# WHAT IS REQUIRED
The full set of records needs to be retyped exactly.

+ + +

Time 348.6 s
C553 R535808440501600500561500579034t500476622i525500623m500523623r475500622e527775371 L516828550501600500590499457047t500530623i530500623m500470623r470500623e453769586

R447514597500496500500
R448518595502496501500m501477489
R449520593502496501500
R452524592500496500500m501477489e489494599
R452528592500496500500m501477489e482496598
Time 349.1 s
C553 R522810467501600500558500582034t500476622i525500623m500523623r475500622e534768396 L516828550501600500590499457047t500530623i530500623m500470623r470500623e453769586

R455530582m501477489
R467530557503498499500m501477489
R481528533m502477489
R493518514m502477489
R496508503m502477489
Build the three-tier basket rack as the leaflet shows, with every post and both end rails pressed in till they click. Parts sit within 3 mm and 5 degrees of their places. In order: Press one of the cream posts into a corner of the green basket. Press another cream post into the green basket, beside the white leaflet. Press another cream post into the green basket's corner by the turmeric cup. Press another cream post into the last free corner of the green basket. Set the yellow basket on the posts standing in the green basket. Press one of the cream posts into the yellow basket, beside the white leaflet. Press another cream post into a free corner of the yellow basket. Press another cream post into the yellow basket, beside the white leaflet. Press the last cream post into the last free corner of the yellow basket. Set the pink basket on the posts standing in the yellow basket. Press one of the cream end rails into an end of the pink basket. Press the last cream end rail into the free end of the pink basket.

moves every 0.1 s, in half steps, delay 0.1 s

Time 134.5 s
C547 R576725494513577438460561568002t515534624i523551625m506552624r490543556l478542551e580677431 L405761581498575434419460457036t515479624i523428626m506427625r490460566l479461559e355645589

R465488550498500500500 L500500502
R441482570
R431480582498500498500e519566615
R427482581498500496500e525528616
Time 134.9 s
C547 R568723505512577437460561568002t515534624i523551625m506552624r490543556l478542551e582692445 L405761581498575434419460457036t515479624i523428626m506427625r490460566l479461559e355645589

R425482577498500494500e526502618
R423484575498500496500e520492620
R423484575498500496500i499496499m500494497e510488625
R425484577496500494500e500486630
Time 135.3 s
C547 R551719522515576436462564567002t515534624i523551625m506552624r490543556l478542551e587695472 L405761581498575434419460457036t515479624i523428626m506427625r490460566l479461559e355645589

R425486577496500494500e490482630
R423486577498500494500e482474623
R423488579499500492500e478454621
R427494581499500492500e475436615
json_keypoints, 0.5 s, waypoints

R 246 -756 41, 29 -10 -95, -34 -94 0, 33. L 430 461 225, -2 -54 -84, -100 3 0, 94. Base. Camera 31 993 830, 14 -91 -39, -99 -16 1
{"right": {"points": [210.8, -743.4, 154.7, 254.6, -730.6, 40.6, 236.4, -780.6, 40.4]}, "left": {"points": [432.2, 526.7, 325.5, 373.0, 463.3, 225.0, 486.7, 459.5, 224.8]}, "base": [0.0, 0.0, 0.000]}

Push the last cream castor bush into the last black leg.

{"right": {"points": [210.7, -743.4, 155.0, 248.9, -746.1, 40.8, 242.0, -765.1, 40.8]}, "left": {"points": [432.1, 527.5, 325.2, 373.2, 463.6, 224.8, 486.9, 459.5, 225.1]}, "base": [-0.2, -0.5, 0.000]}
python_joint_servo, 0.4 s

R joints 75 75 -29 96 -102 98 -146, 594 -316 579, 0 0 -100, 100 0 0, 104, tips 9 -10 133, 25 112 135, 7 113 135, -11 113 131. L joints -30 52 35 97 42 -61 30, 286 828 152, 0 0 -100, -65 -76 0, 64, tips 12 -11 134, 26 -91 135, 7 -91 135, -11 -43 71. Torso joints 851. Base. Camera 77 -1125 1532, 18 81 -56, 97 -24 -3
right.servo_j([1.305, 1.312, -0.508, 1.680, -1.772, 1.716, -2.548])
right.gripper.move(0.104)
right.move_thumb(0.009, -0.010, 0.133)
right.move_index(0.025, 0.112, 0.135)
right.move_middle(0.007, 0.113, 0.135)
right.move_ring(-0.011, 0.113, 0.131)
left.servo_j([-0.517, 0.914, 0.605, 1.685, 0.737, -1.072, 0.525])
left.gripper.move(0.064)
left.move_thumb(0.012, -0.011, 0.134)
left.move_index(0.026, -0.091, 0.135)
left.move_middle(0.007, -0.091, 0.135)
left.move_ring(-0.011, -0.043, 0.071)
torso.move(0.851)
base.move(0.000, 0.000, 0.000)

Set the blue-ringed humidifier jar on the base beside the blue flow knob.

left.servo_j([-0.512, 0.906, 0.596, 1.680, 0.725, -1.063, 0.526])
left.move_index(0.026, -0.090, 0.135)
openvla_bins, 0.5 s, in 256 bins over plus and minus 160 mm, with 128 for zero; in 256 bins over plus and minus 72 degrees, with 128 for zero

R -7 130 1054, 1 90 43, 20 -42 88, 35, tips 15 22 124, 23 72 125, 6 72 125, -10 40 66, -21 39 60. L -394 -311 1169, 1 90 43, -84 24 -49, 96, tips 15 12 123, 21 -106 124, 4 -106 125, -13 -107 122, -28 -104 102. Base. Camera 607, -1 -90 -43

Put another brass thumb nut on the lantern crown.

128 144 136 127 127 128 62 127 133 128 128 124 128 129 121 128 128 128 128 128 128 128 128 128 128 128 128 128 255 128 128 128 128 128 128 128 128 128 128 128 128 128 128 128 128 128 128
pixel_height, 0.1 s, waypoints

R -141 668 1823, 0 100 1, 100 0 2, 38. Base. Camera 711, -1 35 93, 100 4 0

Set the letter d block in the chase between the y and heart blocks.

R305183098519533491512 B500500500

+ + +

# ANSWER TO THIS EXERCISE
Time 348.6 s
C553 R535808440501600500561500579034t500476622i525500623m500523623r475500622e527775371 L516828550501600500590499457047t500530623i530500623m500470623r470500623e453769586

R447514597500496500500
R448518595502496501500m501477489
R449520593502496501500
R452524592500496500500m501477489e489494599
R452528592500496500500m501477489e482496598
Time 349.1 s
C553 R522810467501600500558500582034t500476622i525500623m500523623r475500622e534768396 L516828550501600500590499457047t500530623i530500623m500470623r470500623e453769586

R455530582m501477489
R467530557503498499500m501477489
R481528533m502477489
R493518514m502477489
R496508503m502477489
Build the three-tier basket rack as the leaflet shows, with every post and both end rails pressed in till they click. Parts sit within 3 mm and 5 degrees of their places. In order: Press one of the cream posts into a corner of the green basket. Press another cream post into the green basket, beside the white leaflet. Press another cream post into the green basket's corner by the turmeric cup. Press another cream post into the last free corner of the green basket. Set the yellow basket on the posts standing in the green basket. Press one of the cream posts into the yellow basket, beside the white leaflet. Press another cream post into a free corner of the yellow basket. Press another cream post into the yellow basket, beside the white leaflet. Press the last cream post into the last free corner of the yellow basket. Set the pink basket on the posts standing in the yellow basket. Press one of the cream end rails into an end of the pink basket. Press the last cream end rail into the free end of the pink basket.

moves every 0.1 s, in half steps, delay 0.1 s

Time 134.5 s
C547 R576725494513577438460561568002t515534624i523551625m506552624r490543556l478542551e580677431 L405761581498575434419460457036t515479624i523428626m506427625r490460566l479461559e355645589

R465488550498500500500 L500500502
R441482570
R431480582498500498500e519566615
R427482581498500496500e525528616
Time 134.9 s
C547 R568723505512577437460561568002t515534624i523551625m506552624r490543556l478542551e582692445 L405761581498575434419460457036t515479624i523428626m506427625r490460566l479461559e355645589

R425482577498500494500e526502618
R423484575498500496500e520492620
R423484575498500496500i499496499m500494497e510488625
R425484577496500494500e500486630
Time 135.3 s
C547 R551719522515576436462564567002t515534624i523551625m506552624r490543556l478542551e587695472 L405761581498575434419460457036t515479624i523428626m506427625r490460566l479461559e355645589

R425486577496500494500e490482630
R423486577498500494500e482474623
R423488579499500492500e478454621
R427494581499500492500e475436615
json_keypoints, 0.5 s, waypoints

R 246 -756 41, 29 -10 -95, -34 -94 0, 33. L 430 461 225, -2 -54 -84, -100 3 0, 94. Base. Camera 31 993 830, 14 -91 -39, -99 -16 1
{"right": {"points": [210.8, -743.4, 154.7, 254.6, -730.6, 40.6, 236.4, -780.6, 40.4]}, "left": {"points": [432.2, 526.7, 325.5, 373.0, 463.3, 225.0, 486.7, 459.5, 224.8]}, "base": [0.0, 0.0, 0.000]}

Push the last cream castor bush into the last black leg.

{"right": {"points": [210.7, -743.4, 155.0, 248.9, -746.1, 40.8, 242.0, -765.1, 40.8]}, "left": {"points": [432.1, 527.5, 325.2, 373.2, 463.6, 224.8, 486.9, 459.5, 225.1]}, "base": [-0.2, -0.5, 0.000]}
python_joint_servo, 0.4 s

R joints 75 75 -29 96 -102 98 -146, 594 -316 579, 0 0 -100, 100 0 0, 104, tips 9 -10 133, 25 112 135, 7 113 135, -11 113 131. L joints -30 52 35 97 42 -61 30, 286 828 152, 0 0 -100, -65 -76 0, 64, tips 12 -11 134, 26 -91 135, 7 -91 135, -11 -43 71. Torso joints 851. Base. Camera 77 -1125 1532, 18 81 -56, 97 -24 -3
right.servo_j([1.305, 1.312, -0.508, 1.680, -1.772, 1.716, -2.548])
right.gripper.move(0.104)
right.move_thumb(0.009, -0.010, 0.133)
right.move_index(0.025, 0.112, 0.135)
right.move_middle(0.007, 0.113, 0.135)
right.move_ring(-0.011, 0.113, 0.131)
left.servo_j([-0.517, 0.914, 0.605, 1.685, 0.737, -1.072, 0.525])
left.gripper.move(0.064)
left.move_thumb(0.012, -0.011, 0.134)
left.move_index(0.026, -0.091, 0.135)
left.move_middle(0.007, -0.091, 0.135)
left.move_ring(-0.011, -0.043, 0.071)
torso.move(0.851)
base.move(0.000, 0.000, 0.000)

Set the blue-ringed humidifier jar on the base beside the blue flow knob.

left.servo_j([-0.512, 0.906, 0.596, 1.680, 0.725, -1.063, 0.526])
left.move_index(0.026, -0.090, 0.135)
openvla_bins, 0.5 s, in 256 bins over plus and minus 160 mm, with 128 for zero; in 256 bins over plus and minus 72 degrees, with 128 for zero

R -7 130 1054, 1 90 43, 20 -42 88, 35, tips 15 22 124, 23 72 125, 6 72 125, -10 40 66, -21 39 60. L -394 -311 1169, 1 90 43, -84 24 -49, 96, tips 15 12 123, 21 -106 124, 4 -106 125, -13 -107 122, -28 -104 102. Base. Camera 607, -1 -90 -43

Put another brass thumb nut on the lantern crown.

128 144 136 127 127 128 62 127 133 128 128 124 128 129 121 128 128 128 128 128 128 128 128 128 128 128 128 128 255 128 128 128 128 128 128 128 128 128 128 128 128 128 128 128 128 128 128
pixel_height, 0.1 s, waypoints

R -141 668 1823, 0 100 1, 100 0 2, 38. Base. Camera 711, -1 35 93, 100 4 0

Set the letter d block in the chase between the y and heart blocks.

R305183098519533491512 B500500500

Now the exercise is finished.